The "Bigger Picture" Story
“It is not the strongest of the species that survive, nor the most
intelligent, but the one most responsive to change.”
–Charles Darwin

We once thought selling to be a problem-solving process based on the paradigm that decision-making is logical and rational. Understanding how humans really decide to act is actually a story of technology. Technology changes paradigms.
People once believed Earth was the center of the universe and all other objects orbited around it. Aristotle’s geocentric model served as the predominant cosmological system and the accepted paradigm into the sixteenth century. There were many good reasons to believe all heavenly bodies circled our planet. Astrological observations suggested that the stars, our sun, and all known planets revolved around Earth each day, making Earth the center of that system. The second common notion supporting the geocentric model was that Earth does not seem to move. To an earthbound observer, our planet appears grounded, solid, and stable. What better hypothesis could anyone have come up with, other than Earth was the center of the universe? There was no other explanation.
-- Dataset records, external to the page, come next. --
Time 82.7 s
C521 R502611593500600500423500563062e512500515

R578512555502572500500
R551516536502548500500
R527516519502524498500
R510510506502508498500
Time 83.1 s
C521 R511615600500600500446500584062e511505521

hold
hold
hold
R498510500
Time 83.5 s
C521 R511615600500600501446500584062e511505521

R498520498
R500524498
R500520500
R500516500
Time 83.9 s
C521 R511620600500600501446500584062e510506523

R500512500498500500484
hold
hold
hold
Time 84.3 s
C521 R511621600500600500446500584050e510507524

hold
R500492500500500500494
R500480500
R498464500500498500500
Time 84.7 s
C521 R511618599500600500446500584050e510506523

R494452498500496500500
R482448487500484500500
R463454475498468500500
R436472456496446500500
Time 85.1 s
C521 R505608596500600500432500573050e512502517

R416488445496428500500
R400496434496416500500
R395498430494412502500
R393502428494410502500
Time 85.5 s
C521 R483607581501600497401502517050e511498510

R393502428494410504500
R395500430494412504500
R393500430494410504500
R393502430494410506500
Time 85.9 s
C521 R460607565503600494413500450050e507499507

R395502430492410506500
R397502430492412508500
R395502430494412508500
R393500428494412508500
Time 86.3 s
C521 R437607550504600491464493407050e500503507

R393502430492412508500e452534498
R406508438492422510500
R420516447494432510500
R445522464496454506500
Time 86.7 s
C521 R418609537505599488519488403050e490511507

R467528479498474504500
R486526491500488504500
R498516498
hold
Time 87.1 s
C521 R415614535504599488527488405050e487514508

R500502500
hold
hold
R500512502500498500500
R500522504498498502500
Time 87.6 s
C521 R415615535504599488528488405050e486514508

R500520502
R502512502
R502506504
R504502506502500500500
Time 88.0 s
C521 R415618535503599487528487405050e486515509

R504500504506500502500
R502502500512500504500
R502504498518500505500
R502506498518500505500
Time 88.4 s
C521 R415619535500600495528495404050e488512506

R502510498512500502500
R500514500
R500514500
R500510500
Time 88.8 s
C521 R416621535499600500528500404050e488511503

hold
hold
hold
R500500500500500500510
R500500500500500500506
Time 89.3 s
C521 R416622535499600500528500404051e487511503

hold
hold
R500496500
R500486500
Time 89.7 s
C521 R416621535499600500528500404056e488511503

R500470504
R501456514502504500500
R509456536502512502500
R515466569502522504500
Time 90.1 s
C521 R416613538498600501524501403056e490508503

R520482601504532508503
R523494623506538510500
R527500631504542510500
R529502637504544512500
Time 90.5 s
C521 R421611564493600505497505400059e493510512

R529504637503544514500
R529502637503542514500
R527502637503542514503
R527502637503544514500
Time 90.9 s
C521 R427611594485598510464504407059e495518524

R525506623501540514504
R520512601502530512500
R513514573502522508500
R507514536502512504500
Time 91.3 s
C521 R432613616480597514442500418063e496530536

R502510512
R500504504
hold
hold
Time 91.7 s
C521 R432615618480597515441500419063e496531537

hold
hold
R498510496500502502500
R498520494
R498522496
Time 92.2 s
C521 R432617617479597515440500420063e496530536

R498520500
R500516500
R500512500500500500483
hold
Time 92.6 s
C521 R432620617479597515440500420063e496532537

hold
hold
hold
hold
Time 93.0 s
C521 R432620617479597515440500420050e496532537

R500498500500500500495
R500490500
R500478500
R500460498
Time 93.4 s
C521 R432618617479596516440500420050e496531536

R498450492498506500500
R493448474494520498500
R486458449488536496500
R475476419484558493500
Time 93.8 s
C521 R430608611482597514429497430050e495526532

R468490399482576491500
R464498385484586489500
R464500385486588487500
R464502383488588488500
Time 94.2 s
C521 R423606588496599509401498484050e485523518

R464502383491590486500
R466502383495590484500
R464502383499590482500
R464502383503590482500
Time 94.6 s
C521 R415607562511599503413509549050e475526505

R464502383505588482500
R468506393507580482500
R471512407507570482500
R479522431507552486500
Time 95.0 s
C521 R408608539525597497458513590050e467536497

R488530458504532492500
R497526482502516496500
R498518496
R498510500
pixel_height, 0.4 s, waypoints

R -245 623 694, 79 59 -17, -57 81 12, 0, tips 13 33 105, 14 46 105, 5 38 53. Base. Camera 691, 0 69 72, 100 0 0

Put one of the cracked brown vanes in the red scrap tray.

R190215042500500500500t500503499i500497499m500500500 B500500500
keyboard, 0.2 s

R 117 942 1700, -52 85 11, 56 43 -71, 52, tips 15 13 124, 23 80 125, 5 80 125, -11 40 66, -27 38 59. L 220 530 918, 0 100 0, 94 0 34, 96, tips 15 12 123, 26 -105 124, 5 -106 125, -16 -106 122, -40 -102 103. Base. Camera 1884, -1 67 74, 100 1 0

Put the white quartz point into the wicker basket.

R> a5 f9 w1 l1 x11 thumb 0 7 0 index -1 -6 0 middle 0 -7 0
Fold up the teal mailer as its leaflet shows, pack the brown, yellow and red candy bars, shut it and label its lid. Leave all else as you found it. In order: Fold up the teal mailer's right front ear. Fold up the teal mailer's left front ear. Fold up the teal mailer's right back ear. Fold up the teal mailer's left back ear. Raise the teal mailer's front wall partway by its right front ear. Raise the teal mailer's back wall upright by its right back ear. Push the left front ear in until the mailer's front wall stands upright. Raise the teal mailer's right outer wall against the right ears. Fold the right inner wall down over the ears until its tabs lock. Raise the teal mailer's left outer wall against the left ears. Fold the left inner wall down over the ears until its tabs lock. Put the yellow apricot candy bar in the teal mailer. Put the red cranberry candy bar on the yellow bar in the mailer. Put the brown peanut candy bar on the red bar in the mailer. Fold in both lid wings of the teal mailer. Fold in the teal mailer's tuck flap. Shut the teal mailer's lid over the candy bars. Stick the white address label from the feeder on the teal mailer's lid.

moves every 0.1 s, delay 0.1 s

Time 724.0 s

With the advent of the telescope, Copernicus observed new phenomena, such as instances of moons orbiting other planets. To the majority of people at the time, however, the evidence was not strong enough to change their beliefs. In 1609, further advancements in technology enabled Galileo to seriously question the geocentric paradigm. He was able to see the moons of Jupiter orbiting the planet. However, the evidence was still not great enough to change most people’s minds. It took one more year of technological progress on the telescope before the tipping point arrived. In that one defining year, as the technology of the telescope advanced, Galileo was able to observe additional planets in orbit around a greater body, just as he had observed with the moons of Jupiter. This was enough evidence to finally dispel the prevailing state-of-the-art model. Through disruptive technology, the world’s leading cosmological paradigm was finally turned on its head: Earth was no longer the center of the universe. “All truths are easy to understand
once they are discovered,” said Galileo. “The point is to discover
them.”
Logic is No Longer the Center of the Sales Universe.
Since recorded time, people have also been attempting to understand how our brains work and how we decide to act. In addition to the geocentric model, Aristotle also declared that reason and logic are at the center of our decision-making processes. Aristotle thought that emotion wreaks havoc on the decision-making process and that decisions should be grounded primarily in logic, reason, and rational thought. The science of the time and his own theory of "have knowledge of a scientific fact when we can prove that it could not be otherwise" kept his own paradigms intact. The realm of emotion, intuition, and "gut feel" went unexplained for centuries. Meanwhile, the paradigm of logic and reason became the basis for the study of influence and persuasion and found its way into twentieth- and early twenty-first-century paradigms of selling.
Just as Aristotle lacked a telescope that could reveal the true nature of the universe, he lacked a telescope into the brain that could reveal the true nature of human behavior. Even during most of the twentieth century, the brain was largely a mystery.
Since the mid–1990s, however, advances in technology have given neuroscientists the capability to monitor brain processes in real time. With the advent of technologies such as the magnetic resonance imaging (MRI), brain scanning, and other digital brain imaging technologies, a new era has emerged in the neurosciences. These technologies have given scientists a new telescope into the brain and have reshaped our understanding of human behaviors, such as what motivates us to act and how we make decisions (e.g., when and how to change and whom to trust).
It’s a classic case of disruptive new technologies changing a paradigm. We now have a new understanding of influence, persuasion, and selling. We are reminded that Earth is not the center of the universe; likewise, logic and reason, it turns out, are not at the center of our decision-making processes. Emotion is at the center of how humans decide to change - how we decide to buy – who we decide to buy from.